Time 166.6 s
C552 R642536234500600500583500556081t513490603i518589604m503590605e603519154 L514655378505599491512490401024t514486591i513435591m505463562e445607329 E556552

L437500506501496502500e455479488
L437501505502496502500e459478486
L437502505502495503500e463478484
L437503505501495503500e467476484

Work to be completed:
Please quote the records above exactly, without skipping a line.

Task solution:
Time 166.6 s
C552 R642536234500600500583500556081t513490603i518589604m503590605e603519154 L514655378505599491512490401024t514486591i513435591m505463562e445607329 E556552

L437500506501496502500e455479488
L437501505502496502500e459478486
L437502505502495503500e463478484
L437503505501495503500e467476484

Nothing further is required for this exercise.